Опальные воеводы. Андрей Богданов
Чтение книги онлайн.
Читать онлайн книгу Опальные воеводы - Андрей Богданов страница 28
Однако по Скрынникову, «неожиданная немногословность и ссылка на забывчивость косвенно подтверждают распространившиеся в Ливонии слухи о причастности Курбского к смерти Арца». Слухи эти ограничиваются замечанием ливонского хрониста Ниештадта, будто Андрей Михайлович «впал в подозрение у великого князя из-за этих переговоров, что будто бы он злоумышлял с королем польским против великого князя». Ниенштадт считал, что Курбский был честен с Арцем. О реакции Ивана Грозного он точно не знал, но, если у царя и возникли подозрения, они могли относиться к самому факту переговоров с иноземцами, да ещё тайных. Для Скрынникова же вопрос ясен: по слухам, «Курбский сам предал шведского наместника Ливонии». А добротой к слуге Арца и сожалениями о его смерти «не желал ли он отвести от себя подозрения насчет предательства?»

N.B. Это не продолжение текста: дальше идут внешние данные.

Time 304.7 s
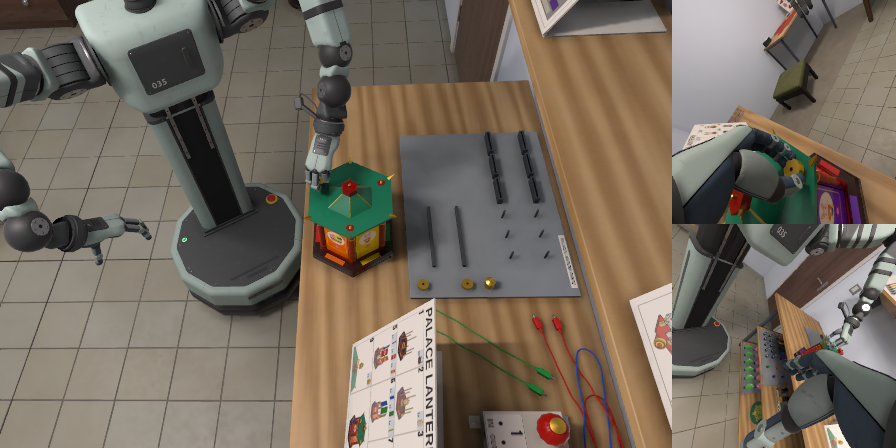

Логичен вопрос: к чему бы Курбскому притворяться среди литовцев, если он действительно выдал им Арца? Но дело не в логике, а в упорном, непреодолимом желании очернить память князя, «предательство» которого «было щедро оплачено королевским золотом», как шпиона, а не воина, с коим следовало расплачиваться почестями и поместьями. Основание? Курбский смог захватить с собой из Юрьева только золотые и серебряные монеты «и всего 44 московских рубля», негодует Скрынников{21}, будто он, профессор, читающий курс русской истории XVI–XVIII веков, не ведает, что рубль был только мерой счета копеек и полушек, а крупная монета, в которой знать любила делать накопления (например, к свадьбам), была иностранной. Даже более поздние серебряные ефимки представляли собой четвертушки талеров с русской надпечаткой. А в какой монете, любопытно, Курбский мог делать накопления в Ливонии, где как воевода вполне традиционно «кормился»? О содержимом своего кошелька (по Скрынникову – «мешка золота»), отобранного в Гельмете, князь подробно рассказал литовским властям, подавая жалобу на грабеж. Почему он не усилил обвинение против немцев-грабителей, сказав, что это золото короля?

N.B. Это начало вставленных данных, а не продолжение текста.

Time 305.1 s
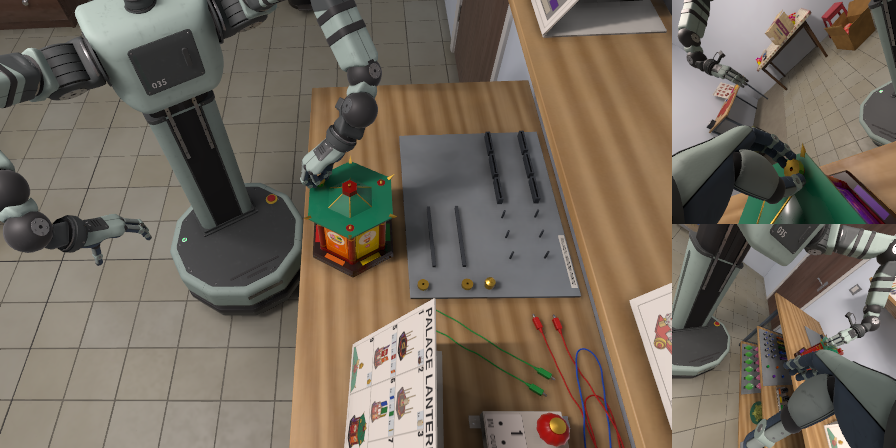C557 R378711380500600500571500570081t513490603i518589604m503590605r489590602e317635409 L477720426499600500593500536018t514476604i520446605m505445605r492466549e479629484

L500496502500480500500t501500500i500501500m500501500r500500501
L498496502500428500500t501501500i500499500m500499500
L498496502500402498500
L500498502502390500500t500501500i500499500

Вопросы, конечно, риторические. Не у одного Скрынникова имя Курбского вызывает пароксизмы гнева, исключающие совесть и здравое рассуждение. Другие беглецы не производят такого эффекта, даже потомок Гедимина Семён Бельский, утекший в Литву, оттуда в Турцию и Крым, чтобы воевать с Россией и вести на неё войска крымского хана.
Ненависть советского интеллигента к Курбскому непреходяща. Не случайно признанный образцом интеллигентности академик Дмитрий Сергеевич Лихачев, говоря о Курбском в связи с изданием его трудов, оставляет свою обычную сдержанность и точность выражений.
Вопреки историзму, к коему не раз призывал академик, Курбский для него не выезжий аристократ, а «князь-изменник», «перевертень», «типичный перевертыш», который «паразитирует на традиционном жанре, разрушая его». Этого мало – следует ещё развернутая убийственная характеристика князя.
«Курбский стал писателем, бежав за
21
Скрынников Р. Г. Иван Грозный. С. 90–94, 97.